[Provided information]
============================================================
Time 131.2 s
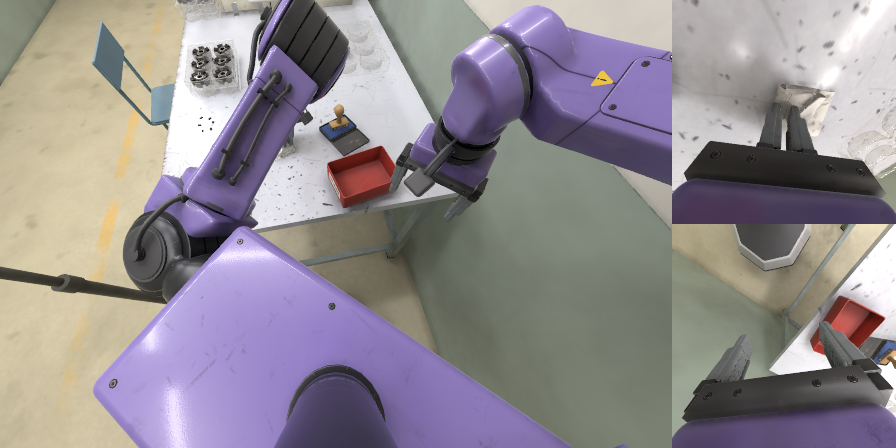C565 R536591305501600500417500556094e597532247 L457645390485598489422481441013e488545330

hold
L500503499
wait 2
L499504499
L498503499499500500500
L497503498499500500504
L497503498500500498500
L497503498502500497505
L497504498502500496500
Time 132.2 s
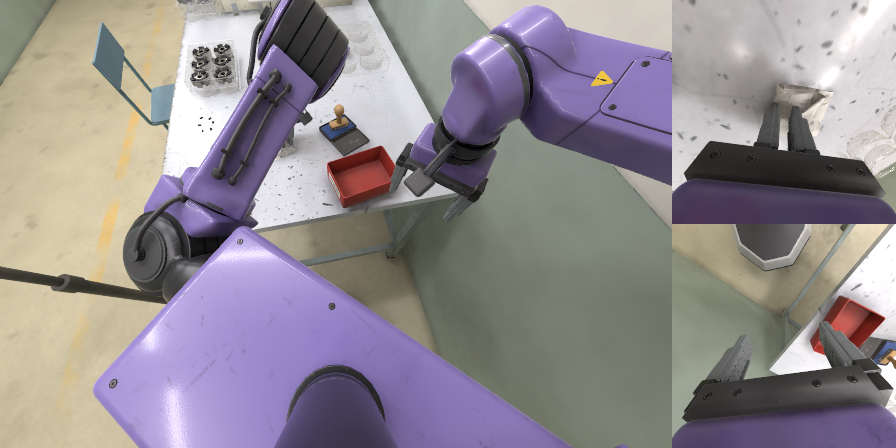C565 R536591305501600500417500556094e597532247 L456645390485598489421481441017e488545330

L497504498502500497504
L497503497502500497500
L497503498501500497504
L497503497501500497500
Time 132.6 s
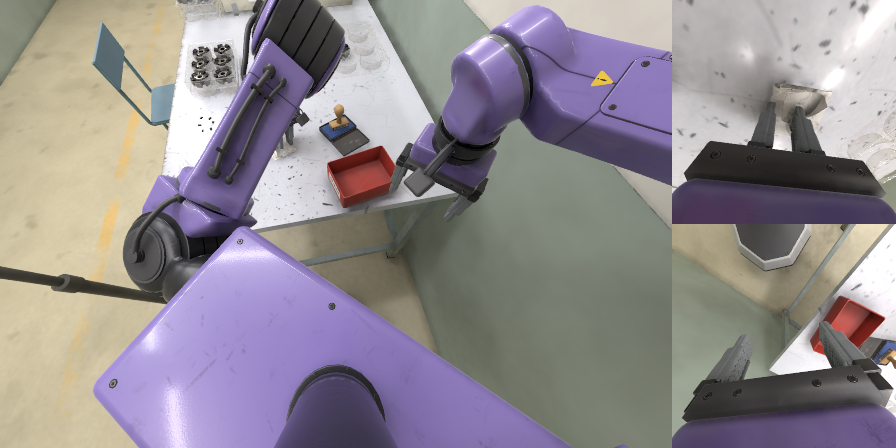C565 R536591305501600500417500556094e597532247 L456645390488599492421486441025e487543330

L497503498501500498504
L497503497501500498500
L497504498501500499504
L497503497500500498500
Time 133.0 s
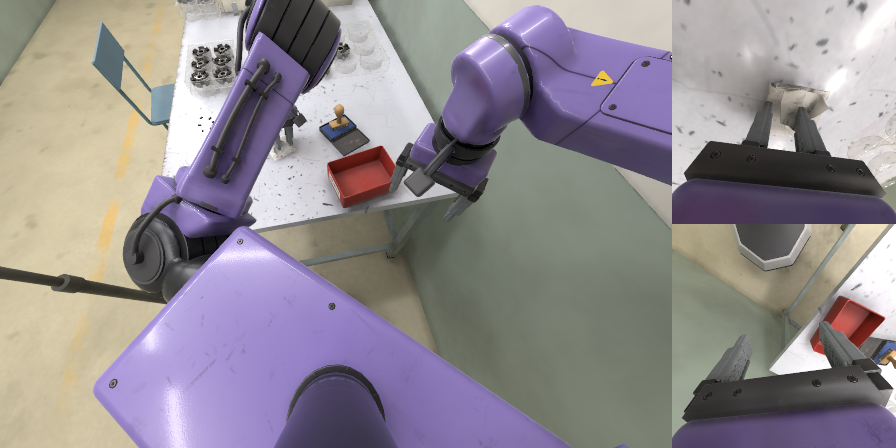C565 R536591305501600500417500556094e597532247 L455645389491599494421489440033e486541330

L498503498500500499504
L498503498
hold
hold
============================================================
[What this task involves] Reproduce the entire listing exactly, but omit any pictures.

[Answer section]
Time 131.2 s
C565 R536591305501600500417500556094e597532247 L457645390485598489422481441013e488545330

hold
L500503499
wait 2
L499504499
L498503499499500500500
L497503498499500500504
L497503498500500498500
L497503498502500497505
L497504498502500496500
Time 132.2 s
C565 R536591305501600500417500556094e597532247 L456645390485598489421481441017e488545330

L497504498502500497504
L497503497502500497500
L497503498501500497504
L497503497501500497500
Time 132.6 s
C565 R536591305501600500417500556094e597532247 L456645390488599492421486441025e487543330

L497503498501500498504
L497503497501500498500
L497504498501500499504
L497503497500500498500
Time 133.0 s
C565 R536591305501600500417500556094e597532247 L455645389491599494421489440033e486541330

L498503498500500499504
L498503498
hold
hold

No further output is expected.